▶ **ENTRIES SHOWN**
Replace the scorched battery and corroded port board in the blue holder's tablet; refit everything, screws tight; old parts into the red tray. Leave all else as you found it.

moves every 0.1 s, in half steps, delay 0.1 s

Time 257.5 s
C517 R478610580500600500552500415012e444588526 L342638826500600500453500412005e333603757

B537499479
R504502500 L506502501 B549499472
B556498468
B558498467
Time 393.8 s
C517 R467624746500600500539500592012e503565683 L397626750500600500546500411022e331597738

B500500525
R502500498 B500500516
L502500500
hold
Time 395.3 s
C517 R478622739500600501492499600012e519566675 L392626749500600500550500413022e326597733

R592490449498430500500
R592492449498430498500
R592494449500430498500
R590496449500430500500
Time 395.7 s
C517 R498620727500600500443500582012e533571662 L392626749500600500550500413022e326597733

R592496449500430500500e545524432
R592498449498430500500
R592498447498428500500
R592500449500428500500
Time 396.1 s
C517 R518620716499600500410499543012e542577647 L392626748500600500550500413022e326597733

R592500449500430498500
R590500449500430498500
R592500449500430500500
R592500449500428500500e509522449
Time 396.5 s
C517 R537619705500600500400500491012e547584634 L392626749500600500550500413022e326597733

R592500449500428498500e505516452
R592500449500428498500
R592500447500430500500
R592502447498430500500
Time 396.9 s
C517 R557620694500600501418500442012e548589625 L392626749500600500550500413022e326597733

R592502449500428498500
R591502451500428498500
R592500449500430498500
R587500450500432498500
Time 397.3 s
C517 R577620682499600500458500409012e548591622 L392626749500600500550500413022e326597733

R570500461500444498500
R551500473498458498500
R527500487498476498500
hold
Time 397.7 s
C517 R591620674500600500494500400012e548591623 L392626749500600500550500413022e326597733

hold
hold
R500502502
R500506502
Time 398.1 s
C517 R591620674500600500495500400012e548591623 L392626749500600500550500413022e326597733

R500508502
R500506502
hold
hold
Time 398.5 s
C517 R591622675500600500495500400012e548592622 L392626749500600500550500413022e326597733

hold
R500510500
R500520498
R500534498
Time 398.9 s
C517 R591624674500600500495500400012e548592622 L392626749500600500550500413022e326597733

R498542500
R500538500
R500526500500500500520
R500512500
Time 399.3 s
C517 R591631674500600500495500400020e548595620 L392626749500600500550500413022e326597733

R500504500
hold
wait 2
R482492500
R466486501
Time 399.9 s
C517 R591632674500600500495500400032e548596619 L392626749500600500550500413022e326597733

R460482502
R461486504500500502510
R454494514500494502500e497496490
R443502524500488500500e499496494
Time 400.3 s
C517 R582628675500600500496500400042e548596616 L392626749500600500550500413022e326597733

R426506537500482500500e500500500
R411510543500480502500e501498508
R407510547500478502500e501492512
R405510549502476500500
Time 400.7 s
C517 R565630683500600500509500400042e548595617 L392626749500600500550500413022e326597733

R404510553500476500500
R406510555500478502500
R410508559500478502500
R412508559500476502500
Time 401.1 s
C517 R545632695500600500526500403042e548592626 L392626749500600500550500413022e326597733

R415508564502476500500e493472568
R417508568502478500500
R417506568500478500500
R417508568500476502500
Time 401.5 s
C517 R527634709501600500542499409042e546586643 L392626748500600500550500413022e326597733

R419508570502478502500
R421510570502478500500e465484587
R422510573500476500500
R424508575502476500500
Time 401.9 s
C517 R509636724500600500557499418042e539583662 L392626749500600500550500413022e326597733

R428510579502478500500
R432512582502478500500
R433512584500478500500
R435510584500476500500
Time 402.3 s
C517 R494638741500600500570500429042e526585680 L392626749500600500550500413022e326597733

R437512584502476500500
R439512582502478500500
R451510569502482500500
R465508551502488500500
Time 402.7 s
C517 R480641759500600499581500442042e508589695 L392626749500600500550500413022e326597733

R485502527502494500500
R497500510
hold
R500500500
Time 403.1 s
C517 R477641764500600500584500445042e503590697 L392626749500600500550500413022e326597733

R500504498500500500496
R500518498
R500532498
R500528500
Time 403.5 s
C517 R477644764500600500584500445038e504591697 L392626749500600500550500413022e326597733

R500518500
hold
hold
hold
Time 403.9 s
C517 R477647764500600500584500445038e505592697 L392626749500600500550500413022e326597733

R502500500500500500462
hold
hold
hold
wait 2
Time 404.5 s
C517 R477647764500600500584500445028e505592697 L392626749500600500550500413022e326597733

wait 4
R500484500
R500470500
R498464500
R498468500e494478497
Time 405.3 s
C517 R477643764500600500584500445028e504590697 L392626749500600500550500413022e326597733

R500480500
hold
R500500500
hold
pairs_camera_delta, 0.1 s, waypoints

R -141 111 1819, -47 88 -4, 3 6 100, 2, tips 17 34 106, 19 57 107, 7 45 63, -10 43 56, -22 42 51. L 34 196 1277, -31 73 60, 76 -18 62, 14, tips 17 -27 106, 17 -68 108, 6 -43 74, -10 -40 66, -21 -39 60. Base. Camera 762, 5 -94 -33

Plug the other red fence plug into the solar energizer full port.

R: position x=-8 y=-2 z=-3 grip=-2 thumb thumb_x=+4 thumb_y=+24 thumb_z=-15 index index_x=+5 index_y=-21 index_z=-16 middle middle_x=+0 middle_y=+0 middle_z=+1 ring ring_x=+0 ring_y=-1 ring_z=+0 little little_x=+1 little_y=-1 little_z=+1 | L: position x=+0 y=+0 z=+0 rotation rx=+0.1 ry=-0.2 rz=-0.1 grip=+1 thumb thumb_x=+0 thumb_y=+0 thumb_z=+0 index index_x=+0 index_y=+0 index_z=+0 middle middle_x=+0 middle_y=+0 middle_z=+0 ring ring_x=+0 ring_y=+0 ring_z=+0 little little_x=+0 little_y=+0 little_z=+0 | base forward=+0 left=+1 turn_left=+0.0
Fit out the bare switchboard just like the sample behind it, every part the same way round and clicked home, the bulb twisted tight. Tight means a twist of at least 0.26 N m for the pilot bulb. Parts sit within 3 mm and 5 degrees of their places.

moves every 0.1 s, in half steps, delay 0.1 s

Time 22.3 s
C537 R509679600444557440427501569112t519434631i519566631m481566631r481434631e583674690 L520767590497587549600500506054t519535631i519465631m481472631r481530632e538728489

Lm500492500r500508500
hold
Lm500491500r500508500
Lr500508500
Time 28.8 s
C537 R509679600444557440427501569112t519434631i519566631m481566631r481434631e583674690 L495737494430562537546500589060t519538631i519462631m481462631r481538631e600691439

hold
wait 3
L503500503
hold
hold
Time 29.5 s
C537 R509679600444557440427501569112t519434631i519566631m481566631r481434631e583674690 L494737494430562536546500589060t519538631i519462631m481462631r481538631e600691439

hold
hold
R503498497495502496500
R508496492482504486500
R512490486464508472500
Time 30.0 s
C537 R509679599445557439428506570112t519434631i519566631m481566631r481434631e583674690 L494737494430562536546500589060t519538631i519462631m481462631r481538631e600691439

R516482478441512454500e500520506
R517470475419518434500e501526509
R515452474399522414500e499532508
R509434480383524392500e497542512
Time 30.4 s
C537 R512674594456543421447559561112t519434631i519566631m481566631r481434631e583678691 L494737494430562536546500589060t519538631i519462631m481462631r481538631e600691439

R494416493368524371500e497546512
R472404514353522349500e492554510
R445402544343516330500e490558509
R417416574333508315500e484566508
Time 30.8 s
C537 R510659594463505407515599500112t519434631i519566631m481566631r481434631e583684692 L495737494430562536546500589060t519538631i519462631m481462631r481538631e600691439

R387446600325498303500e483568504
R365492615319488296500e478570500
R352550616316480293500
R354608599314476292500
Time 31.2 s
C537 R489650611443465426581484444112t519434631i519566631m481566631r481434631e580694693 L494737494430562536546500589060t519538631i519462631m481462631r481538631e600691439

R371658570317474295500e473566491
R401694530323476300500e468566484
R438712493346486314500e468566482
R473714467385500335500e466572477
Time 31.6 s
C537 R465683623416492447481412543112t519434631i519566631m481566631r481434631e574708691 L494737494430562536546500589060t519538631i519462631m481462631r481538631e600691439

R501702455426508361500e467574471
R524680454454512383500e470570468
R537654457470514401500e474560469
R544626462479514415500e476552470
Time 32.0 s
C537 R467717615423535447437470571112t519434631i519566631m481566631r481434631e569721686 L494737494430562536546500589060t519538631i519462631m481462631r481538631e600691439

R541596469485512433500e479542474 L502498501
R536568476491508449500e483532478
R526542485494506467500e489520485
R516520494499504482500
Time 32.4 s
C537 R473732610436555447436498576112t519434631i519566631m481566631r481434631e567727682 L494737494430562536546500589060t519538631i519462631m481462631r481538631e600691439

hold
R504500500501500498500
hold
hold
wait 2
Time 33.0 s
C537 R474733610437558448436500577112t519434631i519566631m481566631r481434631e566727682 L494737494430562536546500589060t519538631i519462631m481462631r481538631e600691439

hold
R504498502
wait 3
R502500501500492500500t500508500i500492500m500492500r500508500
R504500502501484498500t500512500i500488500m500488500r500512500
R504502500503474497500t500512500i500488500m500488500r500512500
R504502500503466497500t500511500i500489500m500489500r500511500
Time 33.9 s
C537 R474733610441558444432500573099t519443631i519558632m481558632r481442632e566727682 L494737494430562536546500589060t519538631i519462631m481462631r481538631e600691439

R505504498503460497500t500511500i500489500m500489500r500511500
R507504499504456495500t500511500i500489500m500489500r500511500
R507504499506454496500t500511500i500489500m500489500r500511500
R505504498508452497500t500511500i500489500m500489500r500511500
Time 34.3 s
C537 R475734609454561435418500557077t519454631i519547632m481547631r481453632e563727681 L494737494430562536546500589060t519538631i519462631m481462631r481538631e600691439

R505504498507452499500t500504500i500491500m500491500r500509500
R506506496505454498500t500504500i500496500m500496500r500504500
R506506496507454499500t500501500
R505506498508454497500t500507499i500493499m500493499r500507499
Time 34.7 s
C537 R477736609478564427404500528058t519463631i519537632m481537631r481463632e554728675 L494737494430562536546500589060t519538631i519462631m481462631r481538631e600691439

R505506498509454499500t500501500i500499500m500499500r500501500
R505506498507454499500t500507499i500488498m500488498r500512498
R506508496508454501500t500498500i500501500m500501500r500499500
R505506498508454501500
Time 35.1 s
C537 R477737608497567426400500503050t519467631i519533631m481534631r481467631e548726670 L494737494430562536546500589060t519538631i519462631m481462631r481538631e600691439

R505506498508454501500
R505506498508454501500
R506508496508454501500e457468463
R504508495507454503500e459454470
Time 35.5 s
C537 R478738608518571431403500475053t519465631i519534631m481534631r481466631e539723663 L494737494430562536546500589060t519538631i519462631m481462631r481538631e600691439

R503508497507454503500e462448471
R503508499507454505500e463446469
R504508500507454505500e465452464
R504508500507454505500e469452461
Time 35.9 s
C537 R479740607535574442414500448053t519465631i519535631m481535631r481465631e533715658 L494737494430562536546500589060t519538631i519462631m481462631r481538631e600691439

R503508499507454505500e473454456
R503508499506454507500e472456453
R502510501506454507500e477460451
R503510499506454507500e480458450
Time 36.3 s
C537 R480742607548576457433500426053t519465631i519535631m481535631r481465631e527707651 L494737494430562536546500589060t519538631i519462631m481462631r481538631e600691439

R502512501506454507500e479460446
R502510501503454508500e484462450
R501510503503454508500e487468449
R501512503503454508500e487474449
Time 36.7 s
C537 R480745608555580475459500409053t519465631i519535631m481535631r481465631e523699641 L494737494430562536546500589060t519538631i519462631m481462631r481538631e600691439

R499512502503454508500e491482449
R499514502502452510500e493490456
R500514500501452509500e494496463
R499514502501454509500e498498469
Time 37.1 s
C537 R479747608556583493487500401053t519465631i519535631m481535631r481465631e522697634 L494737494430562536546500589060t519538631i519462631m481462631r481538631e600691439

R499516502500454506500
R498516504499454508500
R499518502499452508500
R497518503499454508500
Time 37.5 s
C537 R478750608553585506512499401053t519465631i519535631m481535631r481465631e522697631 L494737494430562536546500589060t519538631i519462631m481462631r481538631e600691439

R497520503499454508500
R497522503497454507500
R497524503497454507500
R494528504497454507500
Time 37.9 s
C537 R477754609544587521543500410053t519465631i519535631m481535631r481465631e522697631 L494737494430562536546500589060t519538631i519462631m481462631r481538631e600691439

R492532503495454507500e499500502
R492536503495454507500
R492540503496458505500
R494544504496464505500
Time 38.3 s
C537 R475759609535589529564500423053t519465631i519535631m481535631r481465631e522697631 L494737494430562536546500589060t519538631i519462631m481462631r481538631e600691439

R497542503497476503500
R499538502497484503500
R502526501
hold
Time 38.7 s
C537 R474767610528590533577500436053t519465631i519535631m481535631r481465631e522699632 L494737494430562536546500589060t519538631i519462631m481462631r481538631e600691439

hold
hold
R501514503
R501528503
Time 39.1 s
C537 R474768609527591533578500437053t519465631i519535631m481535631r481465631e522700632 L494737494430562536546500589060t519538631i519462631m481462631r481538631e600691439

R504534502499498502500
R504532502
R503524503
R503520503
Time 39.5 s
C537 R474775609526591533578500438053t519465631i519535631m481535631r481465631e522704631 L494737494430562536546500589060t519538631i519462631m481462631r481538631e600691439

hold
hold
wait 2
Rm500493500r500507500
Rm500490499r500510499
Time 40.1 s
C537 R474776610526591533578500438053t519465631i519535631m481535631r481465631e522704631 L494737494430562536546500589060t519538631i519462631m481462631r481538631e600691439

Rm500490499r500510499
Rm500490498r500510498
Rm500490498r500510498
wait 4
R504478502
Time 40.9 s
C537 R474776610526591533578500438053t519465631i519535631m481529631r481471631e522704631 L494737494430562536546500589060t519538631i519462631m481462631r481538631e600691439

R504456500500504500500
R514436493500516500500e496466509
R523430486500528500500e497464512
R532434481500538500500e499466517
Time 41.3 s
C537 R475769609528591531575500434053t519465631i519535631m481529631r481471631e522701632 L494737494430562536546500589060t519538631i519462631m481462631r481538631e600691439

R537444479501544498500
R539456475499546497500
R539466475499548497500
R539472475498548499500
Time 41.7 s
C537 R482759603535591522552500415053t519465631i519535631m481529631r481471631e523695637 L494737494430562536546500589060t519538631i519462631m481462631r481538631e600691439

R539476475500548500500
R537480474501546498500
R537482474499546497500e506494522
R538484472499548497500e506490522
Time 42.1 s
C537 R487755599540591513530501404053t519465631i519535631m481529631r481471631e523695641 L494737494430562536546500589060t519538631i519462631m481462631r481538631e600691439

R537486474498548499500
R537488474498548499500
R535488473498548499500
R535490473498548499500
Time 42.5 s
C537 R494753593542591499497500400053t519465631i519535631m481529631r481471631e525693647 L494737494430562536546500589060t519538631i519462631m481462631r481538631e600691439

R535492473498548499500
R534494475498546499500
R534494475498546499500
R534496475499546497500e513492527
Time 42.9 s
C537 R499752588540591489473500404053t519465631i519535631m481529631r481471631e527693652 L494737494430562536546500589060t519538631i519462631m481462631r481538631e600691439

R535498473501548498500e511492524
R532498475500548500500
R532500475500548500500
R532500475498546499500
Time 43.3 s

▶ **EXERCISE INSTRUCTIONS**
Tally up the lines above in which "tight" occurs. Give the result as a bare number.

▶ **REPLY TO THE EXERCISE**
2